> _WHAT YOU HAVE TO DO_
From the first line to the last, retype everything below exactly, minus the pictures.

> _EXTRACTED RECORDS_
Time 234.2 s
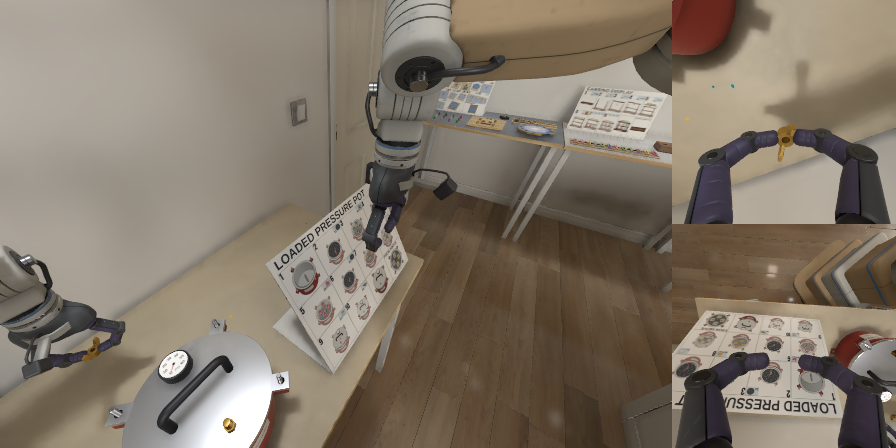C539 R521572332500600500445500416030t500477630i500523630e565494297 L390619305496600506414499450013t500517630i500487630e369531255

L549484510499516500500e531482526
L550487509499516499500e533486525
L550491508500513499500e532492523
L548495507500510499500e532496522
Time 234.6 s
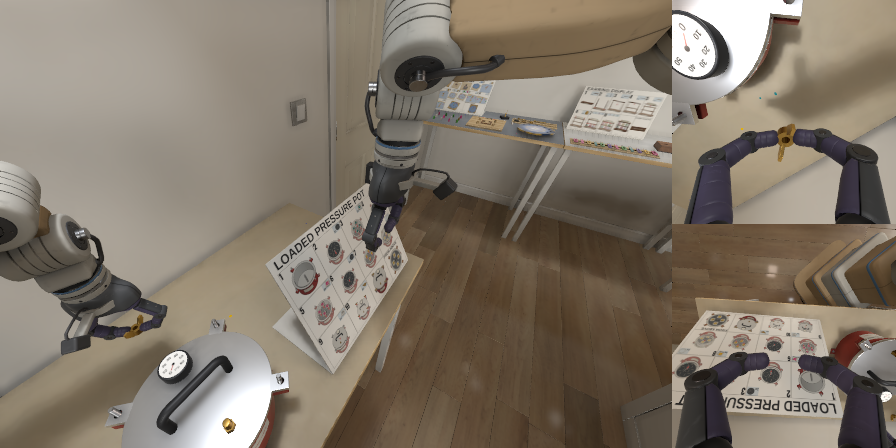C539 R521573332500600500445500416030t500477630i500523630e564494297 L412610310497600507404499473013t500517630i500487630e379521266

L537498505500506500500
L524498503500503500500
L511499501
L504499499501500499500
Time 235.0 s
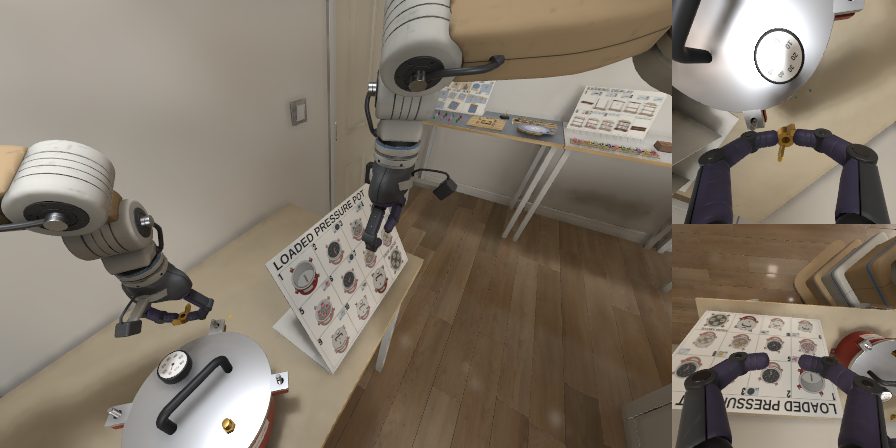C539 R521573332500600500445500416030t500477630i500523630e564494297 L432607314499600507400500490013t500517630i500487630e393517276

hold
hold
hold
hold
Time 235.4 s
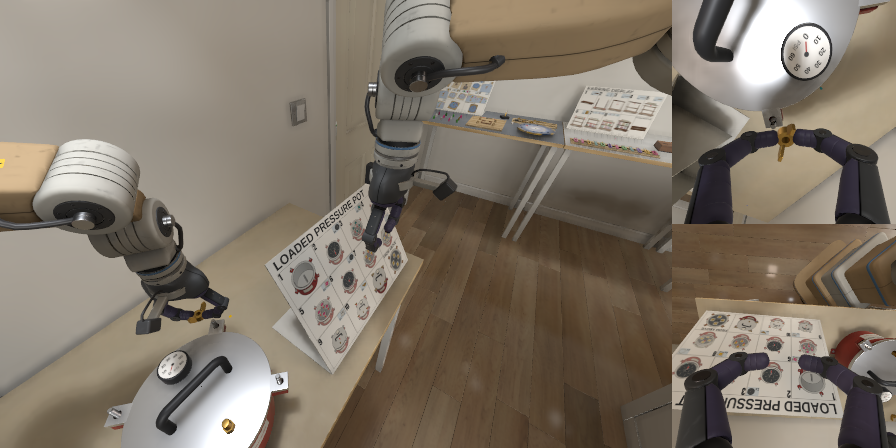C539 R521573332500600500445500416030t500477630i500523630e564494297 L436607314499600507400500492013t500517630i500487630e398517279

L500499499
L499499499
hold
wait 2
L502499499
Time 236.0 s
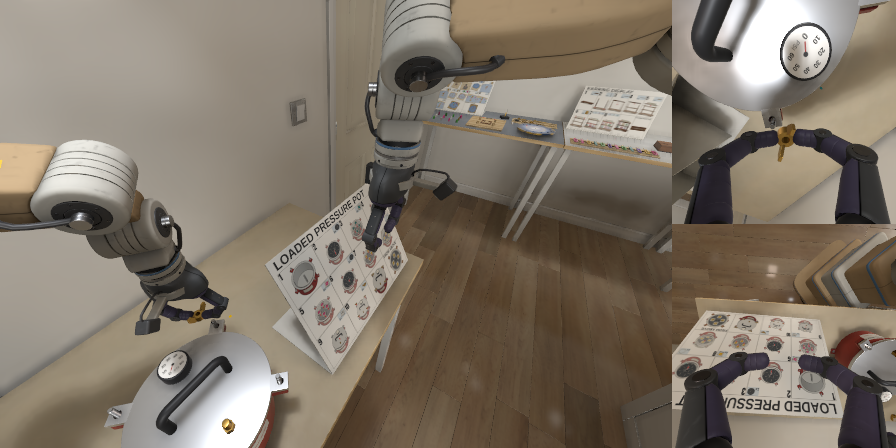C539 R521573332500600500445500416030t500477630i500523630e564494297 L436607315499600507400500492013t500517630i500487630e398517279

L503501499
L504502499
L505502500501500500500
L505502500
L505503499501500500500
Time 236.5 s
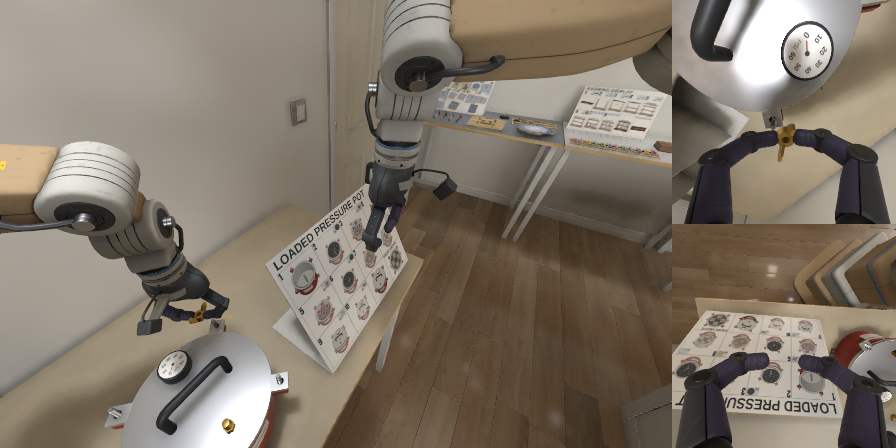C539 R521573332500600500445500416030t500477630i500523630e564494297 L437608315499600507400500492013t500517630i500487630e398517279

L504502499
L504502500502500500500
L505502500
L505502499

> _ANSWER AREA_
Time 234.2 s
C539 R521572332500600500445500416030t500477630i500523630e565494297 L390619305496600506414499450013t500517630i500487630e369531255

L549484510499516500500e531482526
L550487509499516499500e533486525
L550491508500513499500e532492523
L548495507500510499500e532496522
Time 234.6 s
C539 R521573332500600500445500416030t500477630i500523630e564494297 L412610310497600507404499473013t500517630i500487630e379521266

L537498505500506500500
L524498503500503500500
L511499501
L504499499501500499500
Time 235.0 s
C539 R521573332500600500445500416030t500477630i500523630e564494297 L432607314499600507400500490013t500517630i500487630e393517276

hold
hold
hold
hold
Time 235.4 s
C539 R521573332500600500445500416030t500477630i500523630e564494297 L436607314499600507400500492013t500517630i500487630e398517279

L500499499
L499499499
hold
wait 2
L502499499
Time 236.0 s
C539 R521573332500600500445500416030t500477630i500523630e564494297 L436607315499600507400500492013t500517630i500487630e398517279

L503501499
L504502499
L505502500501500500500
L505502500
L505503499501500500500
Time 236.5 s
C539 R521573332500600500445500416030t500477630i500523630e564494297 L437608315499600507400500492013t500517630i500487630e398517279

L504502499
L504502500502500500500
L505502500
L505502499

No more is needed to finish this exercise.